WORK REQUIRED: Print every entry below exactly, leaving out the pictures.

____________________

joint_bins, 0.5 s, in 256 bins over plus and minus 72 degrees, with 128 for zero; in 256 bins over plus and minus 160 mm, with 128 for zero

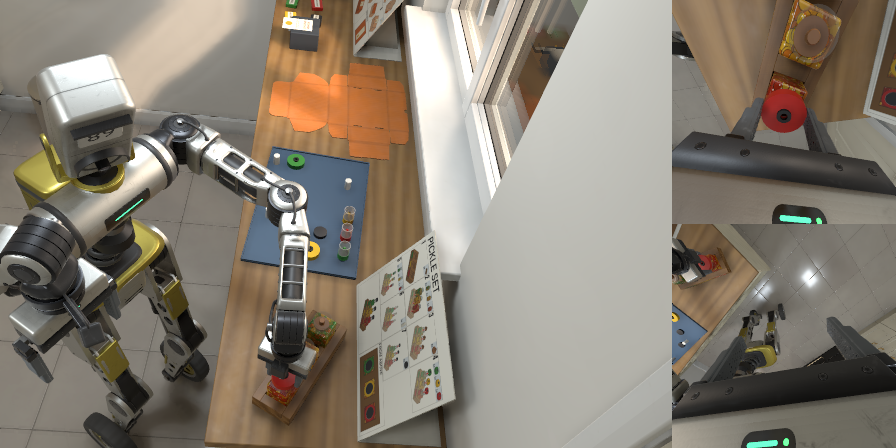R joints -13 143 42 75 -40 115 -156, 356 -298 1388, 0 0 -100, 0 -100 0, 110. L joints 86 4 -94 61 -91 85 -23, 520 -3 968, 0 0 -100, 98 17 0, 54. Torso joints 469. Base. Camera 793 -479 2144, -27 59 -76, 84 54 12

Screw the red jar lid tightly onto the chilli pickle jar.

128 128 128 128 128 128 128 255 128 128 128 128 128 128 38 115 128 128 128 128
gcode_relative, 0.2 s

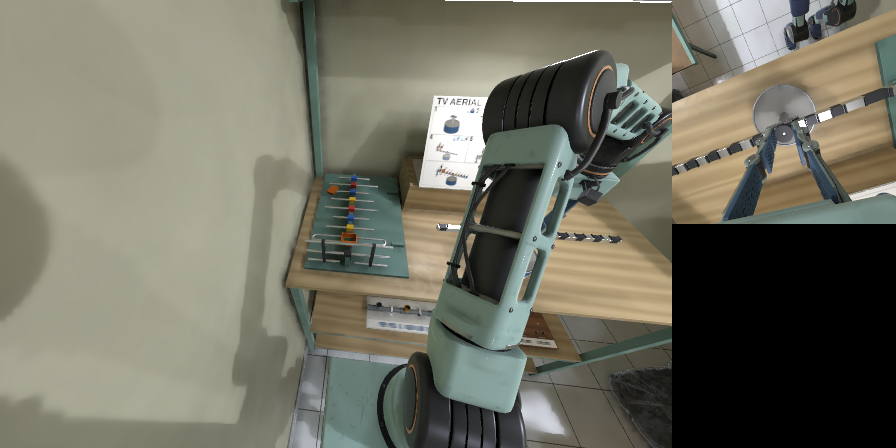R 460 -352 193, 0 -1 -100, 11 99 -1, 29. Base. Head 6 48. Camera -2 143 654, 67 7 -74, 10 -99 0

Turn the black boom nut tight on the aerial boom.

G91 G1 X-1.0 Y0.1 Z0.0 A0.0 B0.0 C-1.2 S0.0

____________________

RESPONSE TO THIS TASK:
joint_bins, 0.5 s, in 256 bins over plus and minus 72 degrees, with 128 for zero; in 256 bins over plus and minus 160 mm, with 128 for zero

R joints -13 143 42 75 -40 115 -156, 356 -298 1388, 0 0 -100, 0 -100 0, 110. L joints 86 4 -94 61 -91 85 -23, 520 -3 968, 0 0 -100, 98 17 0, 54. Torso joints 469. Base. Camera 793 -479 2144, -27 59 -76, 84 54 12

Screw the red jar lid tightly onto the chilli pickle jar.

128 128 128 128 128 128 128 255 128 128 128 128 128 128 38 115 128 128 128 128
gcode_relative, 0.2 s

R 460 -352 193, 0 -1 -100, 11 99 -1, 29. Base. Head 6 48. Camera -2 143 654, 67 7 -74, 10 -99 0

Turn the black boom nut tight on the aerial boom.

G91 G1 X-1.0 Y0.1 Z0.0 A0.0 B0.0 C-1.2 S0.0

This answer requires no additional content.